Because I have more data than what fits locally, there’s a data pipeline that pushes more in, and I only need to work on a subset.
Storing everything in flat csv/parquet etc is useless when there’s more than fits on your local/single machine memory or if you want to search/subset etc some of the data or do anything that’s larger than memory without having to write spill-to-disk stuff in Python/pandas.
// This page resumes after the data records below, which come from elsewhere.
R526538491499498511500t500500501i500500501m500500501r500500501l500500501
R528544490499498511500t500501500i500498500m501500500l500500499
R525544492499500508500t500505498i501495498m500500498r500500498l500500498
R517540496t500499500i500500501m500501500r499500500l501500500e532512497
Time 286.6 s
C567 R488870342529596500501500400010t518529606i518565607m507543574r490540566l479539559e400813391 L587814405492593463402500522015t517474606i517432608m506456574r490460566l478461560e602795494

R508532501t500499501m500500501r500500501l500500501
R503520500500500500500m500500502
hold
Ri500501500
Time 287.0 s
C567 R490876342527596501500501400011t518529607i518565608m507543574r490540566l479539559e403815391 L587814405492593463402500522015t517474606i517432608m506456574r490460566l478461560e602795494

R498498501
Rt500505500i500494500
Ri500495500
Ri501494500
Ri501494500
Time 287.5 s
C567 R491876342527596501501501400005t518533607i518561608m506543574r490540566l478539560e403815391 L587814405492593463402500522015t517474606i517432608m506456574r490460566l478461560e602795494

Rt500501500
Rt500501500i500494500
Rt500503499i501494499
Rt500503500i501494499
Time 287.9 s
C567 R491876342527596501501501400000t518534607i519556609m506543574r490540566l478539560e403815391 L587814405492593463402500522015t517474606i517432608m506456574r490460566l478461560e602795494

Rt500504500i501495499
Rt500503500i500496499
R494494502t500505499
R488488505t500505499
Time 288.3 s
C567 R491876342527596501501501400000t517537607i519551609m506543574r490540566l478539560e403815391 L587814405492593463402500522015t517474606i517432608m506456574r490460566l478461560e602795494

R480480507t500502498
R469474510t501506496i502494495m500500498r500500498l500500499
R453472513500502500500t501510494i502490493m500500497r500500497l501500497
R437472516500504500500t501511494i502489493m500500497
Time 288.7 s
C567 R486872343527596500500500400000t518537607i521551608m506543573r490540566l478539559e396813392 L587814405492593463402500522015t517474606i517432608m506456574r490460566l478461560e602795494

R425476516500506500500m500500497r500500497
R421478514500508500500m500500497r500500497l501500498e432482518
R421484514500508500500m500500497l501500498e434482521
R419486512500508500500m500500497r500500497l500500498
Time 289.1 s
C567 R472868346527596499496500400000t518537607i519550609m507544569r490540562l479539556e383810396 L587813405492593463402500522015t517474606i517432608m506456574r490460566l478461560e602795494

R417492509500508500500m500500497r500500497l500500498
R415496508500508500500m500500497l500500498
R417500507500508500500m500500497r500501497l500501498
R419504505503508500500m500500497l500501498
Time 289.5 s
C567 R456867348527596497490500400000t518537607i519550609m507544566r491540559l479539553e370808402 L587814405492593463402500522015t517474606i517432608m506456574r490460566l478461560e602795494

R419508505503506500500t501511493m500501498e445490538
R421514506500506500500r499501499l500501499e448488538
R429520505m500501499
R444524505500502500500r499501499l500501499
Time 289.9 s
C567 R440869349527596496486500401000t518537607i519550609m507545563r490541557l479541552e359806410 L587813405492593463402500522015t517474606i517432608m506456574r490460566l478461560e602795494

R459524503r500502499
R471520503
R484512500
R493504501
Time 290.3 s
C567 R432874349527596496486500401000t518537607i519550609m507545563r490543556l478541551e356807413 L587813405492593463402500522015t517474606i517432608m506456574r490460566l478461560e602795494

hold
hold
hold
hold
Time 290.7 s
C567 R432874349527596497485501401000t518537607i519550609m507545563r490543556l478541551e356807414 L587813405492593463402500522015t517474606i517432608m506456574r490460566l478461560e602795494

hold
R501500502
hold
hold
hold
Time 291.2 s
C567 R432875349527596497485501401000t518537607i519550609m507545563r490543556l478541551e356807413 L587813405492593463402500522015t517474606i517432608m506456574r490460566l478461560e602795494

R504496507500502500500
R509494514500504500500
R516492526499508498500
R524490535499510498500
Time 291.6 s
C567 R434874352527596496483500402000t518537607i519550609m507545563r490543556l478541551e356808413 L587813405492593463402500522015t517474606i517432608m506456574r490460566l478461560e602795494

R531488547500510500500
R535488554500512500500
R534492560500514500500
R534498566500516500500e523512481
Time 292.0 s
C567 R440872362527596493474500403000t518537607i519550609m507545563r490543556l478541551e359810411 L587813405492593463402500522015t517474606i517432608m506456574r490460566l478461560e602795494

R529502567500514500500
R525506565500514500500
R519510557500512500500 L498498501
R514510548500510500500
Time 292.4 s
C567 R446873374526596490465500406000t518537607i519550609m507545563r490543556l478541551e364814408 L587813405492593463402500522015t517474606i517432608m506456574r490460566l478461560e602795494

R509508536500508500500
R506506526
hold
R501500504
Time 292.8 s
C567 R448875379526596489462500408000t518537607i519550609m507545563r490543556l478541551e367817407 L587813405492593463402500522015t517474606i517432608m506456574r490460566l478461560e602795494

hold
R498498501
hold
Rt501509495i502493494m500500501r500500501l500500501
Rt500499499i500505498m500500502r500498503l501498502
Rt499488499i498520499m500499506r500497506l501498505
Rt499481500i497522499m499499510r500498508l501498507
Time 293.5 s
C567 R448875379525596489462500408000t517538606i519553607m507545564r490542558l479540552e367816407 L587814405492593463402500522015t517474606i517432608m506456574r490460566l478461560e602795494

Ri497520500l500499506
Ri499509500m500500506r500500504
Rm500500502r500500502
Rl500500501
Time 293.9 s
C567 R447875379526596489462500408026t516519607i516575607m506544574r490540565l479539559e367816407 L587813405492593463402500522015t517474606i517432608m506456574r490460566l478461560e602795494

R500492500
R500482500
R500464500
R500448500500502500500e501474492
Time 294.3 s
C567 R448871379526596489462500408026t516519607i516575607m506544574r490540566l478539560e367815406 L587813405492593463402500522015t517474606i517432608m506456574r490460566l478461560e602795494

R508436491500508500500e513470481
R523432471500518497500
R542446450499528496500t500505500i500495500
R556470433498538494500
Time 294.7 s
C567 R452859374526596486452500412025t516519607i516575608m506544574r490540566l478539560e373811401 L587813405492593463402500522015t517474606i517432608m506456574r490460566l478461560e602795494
Where did I suggest storing the data on a local machine? Common usage when using pandas/spark/etc is storing source data in parquet/orc/etc and they fully support data partitioning. That doesn't need to come from a local machine by any means.
My bigger point to the OP was why bother using a DBMS that is specifically tuned for running fast analytical queries if they only intended to use it as a storage layer and pushing all of the analysis into Python. Use a solution focused on storage, not analysis, if that's the use case.
Because the more that you can offload onto the database means less people re-inventing from first principles every time they need to do something (and potentially making correctness mistakes).
Additionally, if I have my data in an actual database, I can attach tools like Tableau and Superset directly, as opposed to having to take it from storage and then put it in a database anyway before being able to visualise/use it.
You misinterpret my comment as being against databases, when in fact I'm simply against the notion of utilizing a purpose-built OLAP database (Clickhouse) merely as the storage layer for yet another analytical platform (Pandas). In this hypothetical scenario, before the data ever makes it into Clickhouse, there's a very high likelihood it would already live in an OLTP database such as Postgres or perhaps parquet files living on S3 designed to be read by Athena or Redshift Spectrum etc.
Why would you bother with load balancers, clusters, and distributed architectures when you could just deploy apache and PHP on a cheap commodity server?
It's much faster in cases that involve significant processing. Where possible query execution is vectorized and runs in parallel on as many cores as you make available.
This is not a rhetorical question, I would really like to know why it gets so much attention here.